Nesse contexto, precisamos garantir que essas estruturas sejam desmanteladas. Há, inclusive, um projeto de lei (PL 3945/2021) em tramitação na Câmara, apresentado pelas deputadas federais Talíria Petrone (PSOL-RJ), Áurea Carolina (PSOL-MG) e Sâmia Bonfim (PSOL-SP), que pretende oficializar a Semana de Apoio à Amamentação Negra. O projeto segue na Comissão de Defesa dos Direitos da Mulher e aguarda parecer da relatora Reginete Bispo (PT-RS). O projeto aguarda. Nós, não. Até porque aguardar não é uma opção para um povo que está em movimento, lutando pela vida desde antes dela existir.
Faremos isso até quando? Até o dia em que pudermos dizer que o maior problema na amamentação em uma família negra é o uso de bico artificial, e não a morte real. É por isso que dizemos, ousadas e vivas como estamos, que a “Semana de Apoio à Amamentação Negra” não é apenas um evento: é um chamado. É para manter viva a chama do desejo que não se dobra às tecnologias de morte que, se não nos matam o corpo, querem nos afogar no banzo, que organizamos a SAAN todos os anos. Para isso, nos expomos, criamos cursos, aceitamos todos os convites para falar sobre o tema.

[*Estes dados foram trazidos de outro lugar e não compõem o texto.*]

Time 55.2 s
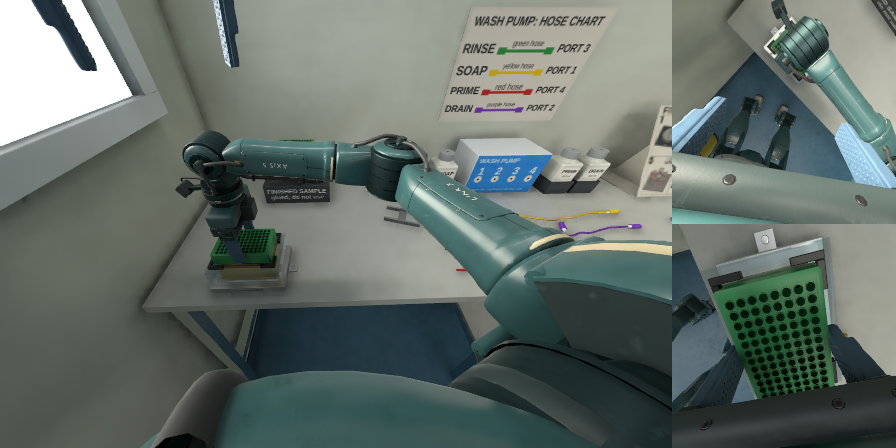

Eu e Tiacuã esperamos que você ouça este chamado, porque saiba: não existe saúde fora do contexto social, político, econômico e cultural. E se queremos produzir saúde, é necessário compreender e enfrentar as determinações sociais que ceifam vidas antes mesmo do primeiro gole de leite materno. Mais do que compreender, é necessário agir. Este chamado é para te lembrar que operar a transformação social também é sua função. Em coletivo, produziremos muito mais alimento para nutrir o mundo novo que precisamos.